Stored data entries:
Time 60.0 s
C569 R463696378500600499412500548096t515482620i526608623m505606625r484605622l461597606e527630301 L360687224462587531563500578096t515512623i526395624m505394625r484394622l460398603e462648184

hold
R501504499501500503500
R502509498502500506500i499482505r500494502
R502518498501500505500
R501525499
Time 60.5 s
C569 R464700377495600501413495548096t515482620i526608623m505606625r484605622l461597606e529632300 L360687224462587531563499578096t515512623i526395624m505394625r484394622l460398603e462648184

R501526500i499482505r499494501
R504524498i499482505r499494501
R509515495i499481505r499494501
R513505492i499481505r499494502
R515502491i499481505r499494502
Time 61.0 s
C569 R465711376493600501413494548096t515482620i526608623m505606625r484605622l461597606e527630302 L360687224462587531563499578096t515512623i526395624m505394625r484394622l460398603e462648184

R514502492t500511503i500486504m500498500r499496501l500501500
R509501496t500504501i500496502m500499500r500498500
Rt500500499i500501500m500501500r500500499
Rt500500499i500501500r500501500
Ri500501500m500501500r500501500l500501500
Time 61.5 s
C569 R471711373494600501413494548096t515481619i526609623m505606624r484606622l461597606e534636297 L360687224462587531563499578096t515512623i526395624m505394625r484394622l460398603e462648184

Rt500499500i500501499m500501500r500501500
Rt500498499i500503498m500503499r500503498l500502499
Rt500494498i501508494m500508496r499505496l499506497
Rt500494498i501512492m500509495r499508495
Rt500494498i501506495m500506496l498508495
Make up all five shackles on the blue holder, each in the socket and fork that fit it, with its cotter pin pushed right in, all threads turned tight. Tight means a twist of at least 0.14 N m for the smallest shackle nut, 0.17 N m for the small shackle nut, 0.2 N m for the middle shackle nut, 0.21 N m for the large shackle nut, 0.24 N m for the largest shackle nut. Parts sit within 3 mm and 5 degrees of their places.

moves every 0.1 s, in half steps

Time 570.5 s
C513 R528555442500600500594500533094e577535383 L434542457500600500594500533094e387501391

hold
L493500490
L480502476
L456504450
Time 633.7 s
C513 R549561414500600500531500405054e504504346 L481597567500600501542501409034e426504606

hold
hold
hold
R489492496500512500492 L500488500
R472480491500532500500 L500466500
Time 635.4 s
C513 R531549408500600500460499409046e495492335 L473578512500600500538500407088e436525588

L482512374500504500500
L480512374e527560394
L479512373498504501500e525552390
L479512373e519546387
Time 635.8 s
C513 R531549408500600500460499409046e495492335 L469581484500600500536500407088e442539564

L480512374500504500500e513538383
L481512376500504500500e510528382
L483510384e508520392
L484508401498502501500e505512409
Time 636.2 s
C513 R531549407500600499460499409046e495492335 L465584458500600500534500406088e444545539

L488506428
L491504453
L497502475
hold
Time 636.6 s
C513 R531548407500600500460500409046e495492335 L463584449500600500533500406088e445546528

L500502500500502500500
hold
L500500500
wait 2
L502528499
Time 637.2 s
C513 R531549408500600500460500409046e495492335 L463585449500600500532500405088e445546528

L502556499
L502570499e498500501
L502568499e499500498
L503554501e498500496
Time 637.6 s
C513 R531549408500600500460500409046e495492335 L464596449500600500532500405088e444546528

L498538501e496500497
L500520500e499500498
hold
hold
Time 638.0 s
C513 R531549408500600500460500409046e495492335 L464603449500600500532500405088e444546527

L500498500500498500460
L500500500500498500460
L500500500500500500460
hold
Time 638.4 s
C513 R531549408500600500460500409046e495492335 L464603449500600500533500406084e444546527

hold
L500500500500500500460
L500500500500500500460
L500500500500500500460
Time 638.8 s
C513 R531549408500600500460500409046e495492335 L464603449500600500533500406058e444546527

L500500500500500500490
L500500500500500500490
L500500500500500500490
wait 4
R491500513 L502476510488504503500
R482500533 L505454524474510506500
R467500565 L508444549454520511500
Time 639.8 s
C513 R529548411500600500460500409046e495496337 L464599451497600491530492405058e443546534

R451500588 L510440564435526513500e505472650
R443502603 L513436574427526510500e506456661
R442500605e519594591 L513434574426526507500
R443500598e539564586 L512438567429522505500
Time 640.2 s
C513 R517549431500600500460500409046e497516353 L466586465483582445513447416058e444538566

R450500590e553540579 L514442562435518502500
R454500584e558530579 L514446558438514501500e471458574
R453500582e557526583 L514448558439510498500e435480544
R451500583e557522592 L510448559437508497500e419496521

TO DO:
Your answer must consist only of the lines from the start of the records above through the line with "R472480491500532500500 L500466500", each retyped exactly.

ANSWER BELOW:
Time 60.0 s
C569 R463696378500600499412500548096t515482620i526608623m505606625r484605622l461597606e527630301 L360687224462587531563500578096t515512623i526395624m505394625r484394622l460398603e462648184

hold
R501504499501500503500
R502509498502500506500i499482505r500494502
R502518498501500505500
R501525499
Time 60.5 s
C569 R464700377495600501413495548096t515482620i526608623m505606625r484605622l461597606e529632300 L360687224462587531563499578096t515512623i526395624m505394625r484394622l460398603e462648184

R501526500i499482505r499494501
R504524498i499482505r499494501
R509515495i499481505r499494501
R513505492i499481505r499494502
R515502491i499481505r499494502
Time 61.0 s
C569 R465711376493600501413494548096t515482620i526608623m505606625r484605622l461597606e527630302 L360687224462587531563499578096t515512623i526395624m505394625r484394622l460398603e462648184

R514502492t500511503i500486504m500498500r499496501l500501500
R509501496t500504501i500496502m500499500r500498500
Rt500500499i500501500m500501500r500500499
Rt500500499i500501500r500501500
Ri500501500m500501500r500501500l500501500
Time 61.5 s
C569 R471711373494600501413494548096t515481619i526609623m505606624r484606622l461597606e534636297 L360687224462587531563499578096t515512623i526395624m505394625r484394622l460398603e462648184

Rt500499500i500501499m500501500r500501500
Rt500498499i500503498m500503499r500503498l500502499
Rt500494498i501508494m500508496r499505496l499506497
Rt500494498i501512492m500509495r499508495
Rt500494498i501506495m500506496l498508495
Make up all five shackles on the blue holder, each in the socket and fork that fit it, with its cotter pin pushed right in, all threads turned tight. Tight means a twist of at least 0.14 N m for the smallest shackle nut, 0.17 N m for the small shackle nut, 0.2 N m for the middle shackle nut, 0.21 N m for the large shackle nut, 0.24 N m for the largest shackle nut. Parts sit within 3 mm and 5 degrees of their places.

moves every 0.1 s, in half steps

Time 570.5 s
C513 R528555442500600500594500533094e577535383 L434542457500600500594500533094e387501391

hold
L493500490
L480502476
L456504450
Time 633.7 s
C513 R549561414500600500531500405054e504504346 L481597567500600501542501409034e426504606

hold
hold
hold
R489492496500512500492 L500488500
R472480491500532500500 L500466500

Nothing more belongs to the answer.